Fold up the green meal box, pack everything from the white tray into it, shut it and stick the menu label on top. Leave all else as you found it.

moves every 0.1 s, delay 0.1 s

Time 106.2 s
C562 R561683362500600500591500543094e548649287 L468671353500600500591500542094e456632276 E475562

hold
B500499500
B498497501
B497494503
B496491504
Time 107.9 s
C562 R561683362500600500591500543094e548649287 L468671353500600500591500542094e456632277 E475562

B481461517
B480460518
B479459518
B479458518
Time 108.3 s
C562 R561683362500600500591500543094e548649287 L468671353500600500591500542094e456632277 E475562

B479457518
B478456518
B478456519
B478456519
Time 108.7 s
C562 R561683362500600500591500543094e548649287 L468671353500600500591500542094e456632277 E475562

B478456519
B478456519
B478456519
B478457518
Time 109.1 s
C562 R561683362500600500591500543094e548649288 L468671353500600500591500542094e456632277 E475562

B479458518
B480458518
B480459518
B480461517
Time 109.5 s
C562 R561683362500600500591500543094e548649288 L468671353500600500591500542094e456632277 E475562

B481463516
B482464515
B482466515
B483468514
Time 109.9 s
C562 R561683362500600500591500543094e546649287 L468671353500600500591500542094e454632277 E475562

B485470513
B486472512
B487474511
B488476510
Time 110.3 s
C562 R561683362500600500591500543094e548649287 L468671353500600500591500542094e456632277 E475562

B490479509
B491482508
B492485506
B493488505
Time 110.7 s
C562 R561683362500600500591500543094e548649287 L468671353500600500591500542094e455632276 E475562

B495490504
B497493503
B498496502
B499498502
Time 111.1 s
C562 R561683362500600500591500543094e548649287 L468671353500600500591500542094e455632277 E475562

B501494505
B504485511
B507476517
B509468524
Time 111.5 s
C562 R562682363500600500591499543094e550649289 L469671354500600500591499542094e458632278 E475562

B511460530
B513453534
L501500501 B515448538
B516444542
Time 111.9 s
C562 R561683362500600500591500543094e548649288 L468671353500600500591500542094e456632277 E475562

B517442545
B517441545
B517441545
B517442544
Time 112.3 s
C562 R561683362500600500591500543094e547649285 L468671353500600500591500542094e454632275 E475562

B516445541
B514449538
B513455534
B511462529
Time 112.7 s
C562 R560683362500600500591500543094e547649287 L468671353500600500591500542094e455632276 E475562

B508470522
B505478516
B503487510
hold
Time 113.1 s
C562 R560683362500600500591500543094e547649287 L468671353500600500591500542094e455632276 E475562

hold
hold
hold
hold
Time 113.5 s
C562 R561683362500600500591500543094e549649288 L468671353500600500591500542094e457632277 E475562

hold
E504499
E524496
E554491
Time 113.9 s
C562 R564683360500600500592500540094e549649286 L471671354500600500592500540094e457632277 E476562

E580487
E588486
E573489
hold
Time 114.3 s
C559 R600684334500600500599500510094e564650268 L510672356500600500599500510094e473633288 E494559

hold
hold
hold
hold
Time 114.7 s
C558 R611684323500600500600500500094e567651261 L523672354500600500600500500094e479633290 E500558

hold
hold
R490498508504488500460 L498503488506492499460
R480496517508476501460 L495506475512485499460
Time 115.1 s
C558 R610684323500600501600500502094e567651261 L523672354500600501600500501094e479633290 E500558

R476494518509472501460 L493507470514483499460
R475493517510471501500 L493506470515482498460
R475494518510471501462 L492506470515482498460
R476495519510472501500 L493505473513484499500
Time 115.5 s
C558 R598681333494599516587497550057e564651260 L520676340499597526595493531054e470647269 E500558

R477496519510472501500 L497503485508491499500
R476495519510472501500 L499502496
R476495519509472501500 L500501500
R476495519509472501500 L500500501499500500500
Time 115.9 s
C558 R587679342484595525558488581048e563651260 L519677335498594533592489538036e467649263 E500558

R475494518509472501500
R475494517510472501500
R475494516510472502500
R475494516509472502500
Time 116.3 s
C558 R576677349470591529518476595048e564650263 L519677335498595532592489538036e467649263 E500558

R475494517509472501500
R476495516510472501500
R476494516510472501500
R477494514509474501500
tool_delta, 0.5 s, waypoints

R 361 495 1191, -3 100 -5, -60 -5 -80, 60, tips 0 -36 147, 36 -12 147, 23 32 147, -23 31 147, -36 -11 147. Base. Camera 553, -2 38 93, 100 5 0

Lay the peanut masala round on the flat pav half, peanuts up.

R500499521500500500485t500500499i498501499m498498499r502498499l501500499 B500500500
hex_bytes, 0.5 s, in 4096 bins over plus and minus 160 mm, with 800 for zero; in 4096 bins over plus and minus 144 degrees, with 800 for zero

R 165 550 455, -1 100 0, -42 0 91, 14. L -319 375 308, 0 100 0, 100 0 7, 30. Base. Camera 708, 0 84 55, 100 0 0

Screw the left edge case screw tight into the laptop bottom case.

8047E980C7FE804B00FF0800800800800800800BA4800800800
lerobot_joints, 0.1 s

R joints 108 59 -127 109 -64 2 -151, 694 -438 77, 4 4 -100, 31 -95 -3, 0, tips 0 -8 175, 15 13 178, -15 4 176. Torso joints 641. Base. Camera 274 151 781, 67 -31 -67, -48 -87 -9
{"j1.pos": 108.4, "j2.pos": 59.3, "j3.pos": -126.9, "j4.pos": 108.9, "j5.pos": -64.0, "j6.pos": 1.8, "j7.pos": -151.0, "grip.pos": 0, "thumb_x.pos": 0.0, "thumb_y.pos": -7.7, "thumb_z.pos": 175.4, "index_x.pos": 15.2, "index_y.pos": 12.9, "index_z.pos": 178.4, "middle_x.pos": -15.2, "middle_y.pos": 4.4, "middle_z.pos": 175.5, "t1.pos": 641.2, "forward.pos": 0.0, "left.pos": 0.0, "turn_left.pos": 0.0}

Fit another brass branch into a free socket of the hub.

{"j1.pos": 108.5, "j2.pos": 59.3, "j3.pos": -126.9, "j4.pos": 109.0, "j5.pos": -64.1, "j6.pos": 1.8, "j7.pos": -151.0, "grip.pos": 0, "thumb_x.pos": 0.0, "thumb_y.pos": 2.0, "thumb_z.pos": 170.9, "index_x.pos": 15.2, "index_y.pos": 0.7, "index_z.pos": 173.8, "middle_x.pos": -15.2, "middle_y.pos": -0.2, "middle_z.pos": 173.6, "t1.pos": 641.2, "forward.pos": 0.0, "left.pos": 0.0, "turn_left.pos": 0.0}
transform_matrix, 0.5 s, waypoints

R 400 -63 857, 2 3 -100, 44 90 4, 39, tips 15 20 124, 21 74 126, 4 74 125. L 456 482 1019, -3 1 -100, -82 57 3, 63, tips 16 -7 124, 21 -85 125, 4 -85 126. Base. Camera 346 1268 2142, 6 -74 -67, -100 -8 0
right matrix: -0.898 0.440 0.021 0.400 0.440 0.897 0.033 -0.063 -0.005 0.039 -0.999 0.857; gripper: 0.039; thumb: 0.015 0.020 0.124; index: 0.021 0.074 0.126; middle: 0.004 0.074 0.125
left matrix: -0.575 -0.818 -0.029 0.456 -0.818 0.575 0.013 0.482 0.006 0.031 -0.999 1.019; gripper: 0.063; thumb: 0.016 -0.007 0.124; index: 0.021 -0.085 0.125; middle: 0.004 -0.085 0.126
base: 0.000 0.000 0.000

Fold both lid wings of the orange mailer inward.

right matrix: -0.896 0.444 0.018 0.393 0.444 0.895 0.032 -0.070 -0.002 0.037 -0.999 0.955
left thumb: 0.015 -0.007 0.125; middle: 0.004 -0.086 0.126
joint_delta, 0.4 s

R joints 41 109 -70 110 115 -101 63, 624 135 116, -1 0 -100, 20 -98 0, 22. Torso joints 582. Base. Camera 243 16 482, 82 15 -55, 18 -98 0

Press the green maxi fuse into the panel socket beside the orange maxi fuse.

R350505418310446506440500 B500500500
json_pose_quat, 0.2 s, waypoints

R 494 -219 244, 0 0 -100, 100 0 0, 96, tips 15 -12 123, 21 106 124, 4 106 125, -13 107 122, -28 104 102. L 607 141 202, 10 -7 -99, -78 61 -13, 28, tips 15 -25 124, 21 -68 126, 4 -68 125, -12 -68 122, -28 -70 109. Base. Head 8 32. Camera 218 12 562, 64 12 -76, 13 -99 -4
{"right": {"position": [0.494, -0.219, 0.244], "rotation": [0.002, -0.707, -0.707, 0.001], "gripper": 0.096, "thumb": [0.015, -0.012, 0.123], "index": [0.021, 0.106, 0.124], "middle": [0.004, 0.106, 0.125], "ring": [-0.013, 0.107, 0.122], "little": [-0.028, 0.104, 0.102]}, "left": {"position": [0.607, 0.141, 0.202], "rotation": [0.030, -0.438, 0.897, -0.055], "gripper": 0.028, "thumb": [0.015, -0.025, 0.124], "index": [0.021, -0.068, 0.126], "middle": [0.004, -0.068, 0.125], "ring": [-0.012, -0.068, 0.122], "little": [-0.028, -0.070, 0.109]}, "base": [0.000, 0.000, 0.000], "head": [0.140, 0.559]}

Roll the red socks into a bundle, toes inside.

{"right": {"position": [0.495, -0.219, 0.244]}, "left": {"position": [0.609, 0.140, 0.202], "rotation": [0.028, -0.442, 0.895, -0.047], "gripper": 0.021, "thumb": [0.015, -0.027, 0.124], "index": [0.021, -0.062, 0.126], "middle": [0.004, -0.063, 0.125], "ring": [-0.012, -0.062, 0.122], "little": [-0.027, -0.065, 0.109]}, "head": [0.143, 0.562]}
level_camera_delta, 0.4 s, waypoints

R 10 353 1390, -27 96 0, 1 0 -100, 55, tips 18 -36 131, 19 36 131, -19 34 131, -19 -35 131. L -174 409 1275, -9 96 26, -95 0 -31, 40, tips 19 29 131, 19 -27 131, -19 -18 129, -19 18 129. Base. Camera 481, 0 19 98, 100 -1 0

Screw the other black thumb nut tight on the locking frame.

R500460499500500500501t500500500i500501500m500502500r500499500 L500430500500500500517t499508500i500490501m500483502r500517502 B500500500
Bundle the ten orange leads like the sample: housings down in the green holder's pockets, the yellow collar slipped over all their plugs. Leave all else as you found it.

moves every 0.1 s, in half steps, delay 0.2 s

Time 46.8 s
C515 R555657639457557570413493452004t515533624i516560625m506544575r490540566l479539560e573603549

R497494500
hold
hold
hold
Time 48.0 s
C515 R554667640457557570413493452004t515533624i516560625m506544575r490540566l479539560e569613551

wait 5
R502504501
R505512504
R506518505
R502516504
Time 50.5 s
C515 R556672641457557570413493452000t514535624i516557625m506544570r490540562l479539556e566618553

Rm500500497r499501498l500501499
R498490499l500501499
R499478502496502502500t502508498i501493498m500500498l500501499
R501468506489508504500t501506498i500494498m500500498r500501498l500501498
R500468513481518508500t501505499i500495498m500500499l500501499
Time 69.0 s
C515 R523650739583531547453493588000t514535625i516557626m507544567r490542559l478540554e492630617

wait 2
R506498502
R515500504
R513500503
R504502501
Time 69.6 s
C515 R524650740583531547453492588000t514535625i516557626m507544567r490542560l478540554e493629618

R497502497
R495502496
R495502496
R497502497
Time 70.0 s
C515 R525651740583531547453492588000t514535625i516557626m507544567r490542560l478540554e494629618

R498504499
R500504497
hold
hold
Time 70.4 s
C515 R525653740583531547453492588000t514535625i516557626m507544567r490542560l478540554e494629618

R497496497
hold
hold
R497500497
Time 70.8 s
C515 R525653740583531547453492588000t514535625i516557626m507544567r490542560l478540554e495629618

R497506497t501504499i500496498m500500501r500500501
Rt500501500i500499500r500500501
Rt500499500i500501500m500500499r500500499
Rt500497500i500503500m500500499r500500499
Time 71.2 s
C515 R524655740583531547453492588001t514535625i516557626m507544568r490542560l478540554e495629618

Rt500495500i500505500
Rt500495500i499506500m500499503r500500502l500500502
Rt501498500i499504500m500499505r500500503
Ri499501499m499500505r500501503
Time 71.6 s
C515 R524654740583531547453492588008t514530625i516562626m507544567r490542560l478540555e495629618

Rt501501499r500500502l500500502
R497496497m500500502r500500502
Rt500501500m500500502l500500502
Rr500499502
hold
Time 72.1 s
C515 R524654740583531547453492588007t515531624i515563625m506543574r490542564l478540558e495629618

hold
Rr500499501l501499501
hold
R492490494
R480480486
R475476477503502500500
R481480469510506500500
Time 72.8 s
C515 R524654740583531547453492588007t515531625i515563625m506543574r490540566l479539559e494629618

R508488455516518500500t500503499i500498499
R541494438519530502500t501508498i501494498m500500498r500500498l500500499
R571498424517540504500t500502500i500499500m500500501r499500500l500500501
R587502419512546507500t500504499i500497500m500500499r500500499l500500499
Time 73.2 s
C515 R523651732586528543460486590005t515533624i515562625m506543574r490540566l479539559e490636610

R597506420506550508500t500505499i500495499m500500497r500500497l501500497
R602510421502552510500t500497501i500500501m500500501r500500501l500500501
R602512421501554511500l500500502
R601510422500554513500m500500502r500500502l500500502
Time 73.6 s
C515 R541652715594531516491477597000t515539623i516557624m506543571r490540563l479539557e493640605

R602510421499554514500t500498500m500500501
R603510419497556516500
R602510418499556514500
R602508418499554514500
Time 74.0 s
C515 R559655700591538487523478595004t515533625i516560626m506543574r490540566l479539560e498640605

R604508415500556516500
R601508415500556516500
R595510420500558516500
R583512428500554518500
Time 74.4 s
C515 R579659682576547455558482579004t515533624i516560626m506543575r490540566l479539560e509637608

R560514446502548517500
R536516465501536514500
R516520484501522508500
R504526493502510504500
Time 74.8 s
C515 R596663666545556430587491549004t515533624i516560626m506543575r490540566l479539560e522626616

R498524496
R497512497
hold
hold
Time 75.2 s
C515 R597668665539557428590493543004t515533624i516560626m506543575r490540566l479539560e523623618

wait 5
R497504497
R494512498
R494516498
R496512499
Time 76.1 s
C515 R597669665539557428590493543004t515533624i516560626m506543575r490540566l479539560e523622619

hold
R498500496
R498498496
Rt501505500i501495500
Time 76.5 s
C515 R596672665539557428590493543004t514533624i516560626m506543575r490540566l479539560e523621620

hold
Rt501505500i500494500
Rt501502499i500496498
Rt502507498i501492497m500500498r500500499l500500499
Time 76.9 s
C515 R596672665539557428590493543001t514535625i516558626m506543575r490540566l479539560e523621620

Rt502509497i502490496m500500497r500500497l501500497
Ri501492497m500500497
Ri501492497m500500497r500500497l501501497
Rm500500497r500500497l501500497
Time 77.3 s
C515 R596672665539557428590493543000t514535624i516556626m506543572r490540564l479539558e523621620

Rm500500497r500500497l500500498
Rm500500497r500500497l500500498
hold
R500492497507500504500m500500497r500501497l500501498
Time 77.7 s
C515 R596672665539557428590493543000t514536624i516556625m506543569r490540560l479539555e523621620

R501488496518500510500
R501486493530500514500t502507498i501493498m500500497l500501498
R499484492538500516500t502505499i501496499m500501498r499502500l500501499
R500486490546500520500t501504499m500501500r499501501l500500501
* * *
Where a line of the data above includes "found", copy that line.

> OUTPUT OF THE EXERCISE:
Fold up the green meal box, pack everything from the white tray into it, shut it and stick the menu label on top. Leave all else as you found it.
Bundle the ten orange leads like the sample: housings down in the green holder's pockets, the yellow collar slipped over all their plugs. Leave all else as you found it.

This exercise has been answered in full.